Что же делать, как укреплять потрескивающий  фундамент межнационального согласия? На эти вопросы  обозревателя журнала "РФ сегодня" Людмилы ГЛАЗКОВОЙ отвечает известный ученый и публицист Сергей КАРА-МУРЗА.

Вся эта география говорит о болезненных симптомах, за которыми скрываются медленно тлеющие грозные процессы. Многие наши граждане стыдятся этих инцидентов и поведения их участников, видя в них проявление позорного состояния общественного сознания. Я так не считаю. Представьте больного человека, который ведет себя неадекватно, бредит, ругается, срывает бинты. Можно ли назвать его поведение позорным? Нет. Так и с нашим обществом и народом в целом, пораженными болезнью. Раскалывается голова, щемит сердце, ломит ноги. Социологи называют это «культурной травмой». Двадцать с небольшим лет назад у нас резко поменялся весь образ жизни, все привычные устои, отношения, символы. Катаклизм принес необъяснимое обеднение огромных масс людей, которые имели хорошее образование, квалификацию, честно работали и достойно жили, растили детей и заботились о своих стариках.

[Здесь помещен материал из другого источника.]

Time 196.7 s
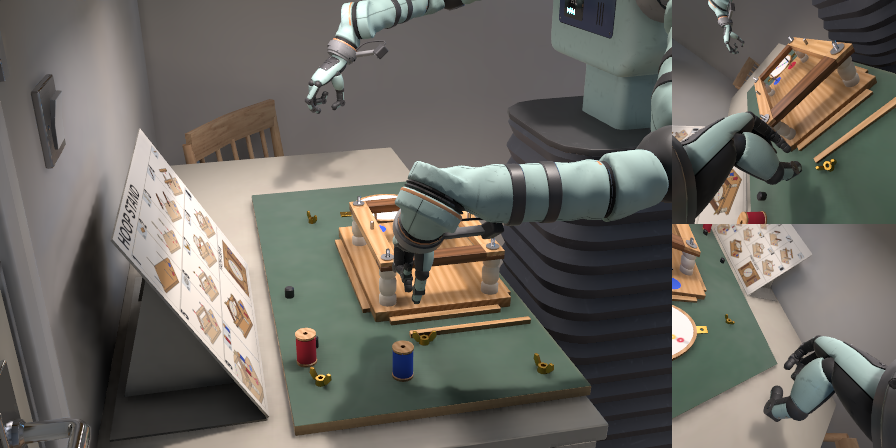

Мы привыкли больше внимания уделять социальной травме. Понятно – почему. Но любое масштабное преобразование экономики отражается не только в социальной плоскости, но и в этнической. Об экономических реформах 90-х говорилось много, а о том, что происходило при этом с народами – очень мало. Наше образование в советские годы было настроено в основном на социальные понятия, а этнические в центр внимания не входили. И сейчас этот недостаток не преодолен. Поэтому ни на уровне госуправления, ни на уровне интеллигенции нет достаточного знания научного типа о тех процессах, которые раскрутились в сфере этничности начиная с 90-х годов, когда на время государство на постсоветском пространстве резко ослабло и люди оказались перед лицом множества новых и необычных угроз.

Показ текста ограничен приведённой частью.